Tak mówią, ale różnie to bywa...
dużo zależy od jej przeszłości i od tego, co on o tej przeszłości wie. Czasem lepiej ugryźć sie w język po prostu:)
[quote=diablica25]wszystko zależało w "dawnych "czasach od tego o kim mówiło się rozwodnik. Jak rozwodnik to ludzie tierdzili,że winna była kobieta. A jak rozwódka, to również była kobieta, no bo jak pan domu i mąż mógłby się dopóścić rzeczy karygodnych, które pchnęłyby kobietę w stronę rozwodu. teraz to troszkę inaczej wygląda, ale kobiety w krajach tak zwanych 3go świta w dalszym ciągu nie maja za różowo...[/quote]
Cóż, mężczyźni zawsze mieli większe przyzwolenie społeczne na robienie złych rzeczy i kobieta musiała to zaakceptować.
Połowa mężczyzn uznałaby, że jeśli kobieta nie uprawia z nimi to robi to z kim innym. Jeśli powstrzymywanie się przed ślubem, to tylko z facetem, który sam ma takie poglądy, np. ze względu na religię.
=Ja osobiście wolę sprawdzić z kim będę sypiać, musi mi odpowiadać, bo nie uznają zdrady, poza tym w dzisiejszym świecie i tak jest mało miłości w związkach to niech przynajmniej będzie dobry.
[quote=Ksymena]dużo zależy od jej przeszłości i od tego, co on o tej przeszłości wie. Czasem lepiej ugryźć sie w język po prostu:)[/quote]
Oj tak. Ja żałowałam nieraz tego co mówiłam. pomyślałam, że szczerość jest taka fajna. Może i fajna, ale potem facet wypomina. Moje kochanie ma przeszłość, no bo jak ma nie mieć, ja mam, ale on mówi, że się z tego cieszy, bo wiem już o co chodzi i że w życiu by nie chciał dziewicy.

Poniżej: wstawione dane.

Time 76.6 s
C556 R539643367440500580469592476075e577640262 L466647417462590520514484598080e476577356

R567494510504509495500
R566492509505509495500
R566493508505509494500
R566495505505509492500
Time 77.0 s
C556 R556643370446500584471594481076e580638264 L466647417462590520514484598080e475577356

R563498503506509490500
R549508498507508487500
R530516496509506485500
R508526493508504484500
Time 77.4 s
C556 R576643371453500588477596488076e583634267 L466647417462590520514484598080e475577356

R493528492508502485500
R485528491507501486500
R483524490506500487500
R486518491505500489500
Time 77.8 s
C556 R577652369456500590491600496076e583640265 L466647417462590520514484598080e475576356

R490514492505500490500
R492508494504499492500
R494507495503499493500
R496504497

No tak, uczyć wszystkiego od początku to trochę strata czasu...:)
Zwłaszcza jeśli ktoś ma większe wymagania w łóżku i potrzebuje kogoś kto zna się na rzeczy i na niektórych sztuczkach, a w tym i owym ma nawet wprawę.
Myślę ze na cierpliwość w tej kwestii stać tylko bardzo zakochanego faceta - i taki naprawdę będzie chciał być pierwszym dla swojej wybranki. Inni po prostu traktują kobietę jak źródło zaspokojenia swoich pragnień i liczy się dla nich głównie przyjemność. Brutalna prawda - i nawet ich rozumiem.
No, ale wielu mężczyzn, którzy mają zwyczaj oglądać filmy przejmuje sposób traktowania kobiety tam pokazany - w ich mniemaniu skoro kobieta na filmie odczuwa rozkosz dzięku gwałtownym ruchom itd. to dlaczego ta obok w łózku ma nie odczuwać? Skoro panie na filmie lubią szybko i mocno, no i zawsze mają ochotę.
Kazdy czlowiek podchodzi do tego inaczej...:)
No to ja znam takich, którzy od gówniarza z filmów się "uczyli" jakie są kobiety i co lubią.